US 12,343,532 B1
Artificial intelligence (AI)-based system and method for controlling operations of neuromodulation devices based on physiological parameters of users
Krishnan Chakravarthy, San Diego, CA (US)
Assigned to NXTSTIM, Inc, San Diego, CA (US)
Filed by NXTSTIM, Inc, San Diego, CA (US)
Filed on Nov. 4, 2024, as Appl. No. 18/935,853.
Claims priority of provisional application 63/612,406, filed on Dec. 20, 2023.
Int. Cl. A61N 1/36 (2006.01); G16H 10/60 (2018.01); G16H 20/40 (2018.01); A61N 1/04 (2006.01)

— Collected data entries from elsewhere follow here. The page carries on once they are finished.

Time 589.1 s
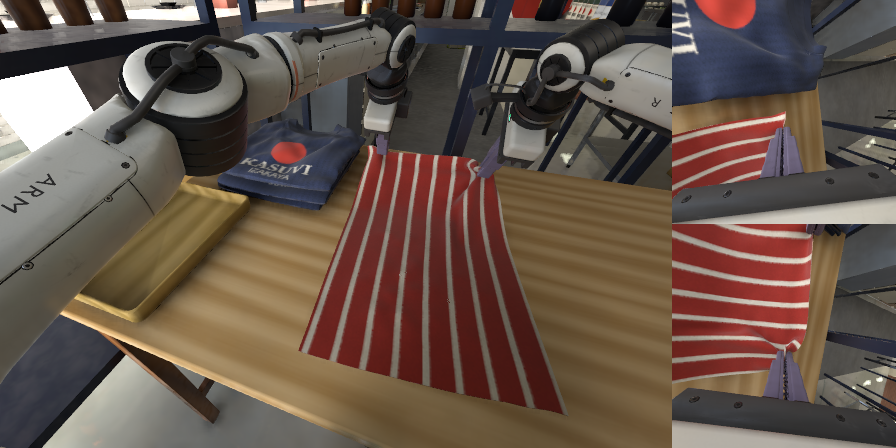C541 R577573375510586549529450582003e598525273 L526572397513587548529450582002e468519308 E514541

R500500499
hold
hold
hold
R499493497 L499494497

CPC A61N 1/36031 (2017.08) [A61N 1/36034 (2017.08); G16H 10/60 (2018.01); G16H 20/40 (2018.01); A61N 1/0456 (2013.01)] 20 Claims
OG exemplary drawing
 
1. An artificial intelligence (AI)-based system for controlling operations of one or more neuromodulation devices based on one or more physiological parameters of one or more users, comprising:
one or more physiological parameters sensing endpoint devices operatively connected to each neuromodulation device of the one or more neuromodulation devices, configured to determine the one or more physiological parameters of each user of the one or more users;
a connectivity interface configured in each neuromodulation device of the one or more neuromodulation devices to operatively connect with each physiological parameters sensing endpoint device of the one or more physiological parameters sensing endpoint devices for transferring the determined one or more physiological parameters to an associated neuromodulation device of the one or more neuromodulation devices; and
one or more server devices configured with one or more server applications operatively connected to the one or more neuromodulation devices, the one or more server devices comprising:
one or more hardware processors; and
a memory unit operatively connected to the one or more hardware processors, wherein the memory unit comprises a set of computer-readable instructions in form of a plurality of subsystems, configured to be executed by the one or more hardware processors, wherein the plurality of subsystems comprises:
a data-obtaining subsystem configured to obtain at least one of: the one or more physiological parameters from the one or more neuromodulation devices and user-centric data from one or more communication devices associated with each user of one or more users;
a data-processing subsystem configured to process the obtained at least one of: the one or more physiological parameters and the user-centric data using at least one of: one or more artificial intelligence models and one or more machine learning models for deciphering at least one of: multifaceted patterns, correlations, and trends within at least one of: the one or more physiological parameters and the user-centric data;
an operational parameter generation subsystem configured to generate one or more user-centric operational parameters in each neuromodulation device of the one or more neuromodulation devices using at least one of: the one or more artificial intelligence models and the one or more machine learning models, based on the processed at least one of: the one or more physiological parameters and the user-centric data, for optimizing user-centric neuromodulation therapy preferences;
a data recommendation subsystem configured to transmit the generated one or more user-centric operational parameters to the associated neuromodulation device of the one or more neuromodulation devices for controlling operations of the one or more neuromodulation devices;
a learning module configured with an adaptive learning model to continuously optimize at least one of: the one or more artificial intelligence models and the one or more machine learning models based on analyzing real-time at least one of: the one or more physiological parameters and the user-centric data;
a survey module configured to provide a pre-defined set of queries to one or more users during at least one of: a pre-treatment phase and a post-treatment phase for obtaining at least one of: visual analog score (VAS) results, patient global impression of change (PGIC) results, Patient-Reported Outcomes Measurement Information System (PROMIS) score, Oxygen Desaturation Index (ODI), clinical trial data, and real-world data, to continuously update and optimize at least one of: the one or more artificial intelligence models and the one or more machine learning models;
a remote therapy monitoring (RTM) module configured to monitor the real-time efficacy of the neuromodulation therapy by analyzing the obtained user-centric data for generating the one or more user-centric operational parameters; and
a remote patient monitoring (RPM) module configured to analyze obtained at least one of: the one or more physiological parameters and the user-centric data in real-time for altering the one or more user-centric operational parameters in the associated neuromodulation device,
wherein the controlling operations comprise inducing electrical signals through the associated neuromodulation device of the one or more neuromodulation devices, on defined treatment areas on a body of an associated user of the one or more users based on the one or more user-centric operational parameters.